I. The Age of Fascination: China as
Europe’s Mythic, Wealthy Horizon
In the centuries before direct
contact, China was not a rival to the West but a mythic, coveted destination –
a land of unimaginable riches and advanced civilization that fired Europe’s
most ambitious explorers.
The core drive for navigators like
Vasco da Gama and Christopher Columbus was simple: to reach the fabled wealth
of Asia, and above all China, via a direct sea route. For medieval and early
modern Europe, China (known as “Cathay”) was synonymous with luxury: silk,
porcelain and tea, and goods so rare they defined elite status. For
generations, European trade with Asia relied on the overland Silk Road or
Middle Eastern intermediaries, who inflated costs and controlled access.
By the 15th century, this fragile
system collapsed. The fall of Constantinople handed the Ottoman Empire control
of key land routes, making trade exorbitantly expensive and politically
fraught. European powers hungered for direct access – to cut out middlemen,
seize commercial profits, and bypass Islamic dominance.
Portugal’s Vasco da Gama led the way,
sailing around Africa’s Cape of Good Hope to reach India in 1498, opening a
permanent maritime path to Asian trade. Spain’s Christopher Columbus, seeking a
shorter westward route to “Cathay,” stumbled upon the Americas in 1492,
mistakenly believing he had reached Asia (a miscalculation born from
underestimating the Earth’s size).
For both, China was the ultimate
prize: India and Southeast Asia were waystations, but China was the apex of
prestige and wealth.
This fascination was fuelled by two
forces: Renaissance curiosity and utopian mythmaking. The Renaissance’s spirit
of intellectual wonder drove European exploration, while accounts like Marco
Polo’s Travels painted China as a civilization beyond European
imagining: vast, orderly cities, a powerful centralized state, and
revolutionary technologies – paper money, grand canals, efficient postal
systems – that left Europeans awestruck. (Skepticism lingers over whether Polo
personally visited China, but his tales shaped Western perception for
centuries.)
To European readers, Cathay was a
near-utopia: sophisticated, prosperous, and culturally advanced. It was not
merely admired – it was economically tantalizing. The unspoken European fantasy
was clear: If we can trade with China directly, we will grow unimaginably
rich.
Religious myth amplified this allure.
The legend of Prester John, a mythic Christian ruler of a wealthy, wondrous
eastern kingdom, drifted across European imagination – first placed in Central
Asia or India, then China, then Ethiopia. Its shifting location exposed
Europe’s profound ignorance: Europeans filled gaps in knowledge with fantasy.

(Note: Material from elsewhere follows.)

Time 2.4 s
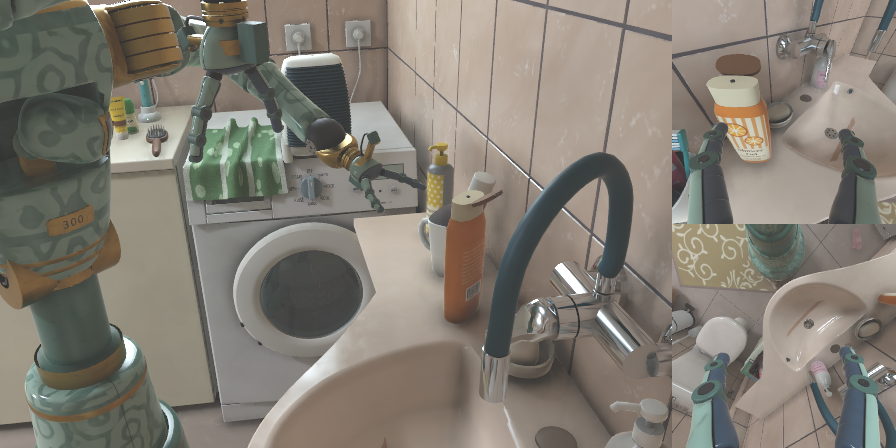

The quest for Prester John became another quiet driver of exploration, tying
spiritual longing to commercial ambition.
Yet when Europeans finally reached
East Asia, they encountered a reality that defied their greedy dreams: China
was sophisticated, but not easily exploitable.
The Ming Dynasty (1368–1644)
controlled trade tightly, viewing Europeans as unruly barbarians, not equals.
The dream of effortless wealth from China collided with imperial
self-confidence.
A Critical Turning Point: Zheng He’s
Voyages and Ming Isolationism
The West’s fascination collided with a
pivotal choice in Chinese history: the Ming court’s decision to turn inward
after Zheng He’s grand maritime expeditions (1405–1433). These voyages were not
European-style “exploration” for profit or conquest, but imperial prestige
projects – projecting Ming power across the Indian Ocean, from Southeast Asia
to East Africa, and expanding the tributary system that framed China as the
world’s cultural and political centre.
Within decades, however, the Ming
abandoned naval ambition. Northern steppe invasions demanded urgent land defence
(including costly Great Wall upgrades); scholar-officials dismissed maritime
trade as wasteful, morally suspect, and tied to low-status merchants (Confucian
hierarchy prioritized agrarian stability over commerce); Zheng He’s fleets were
financially unsustainable, with no clear returns to justify their cost; and
coastal piracy linked to unregulated trade fuelled calls for restriction.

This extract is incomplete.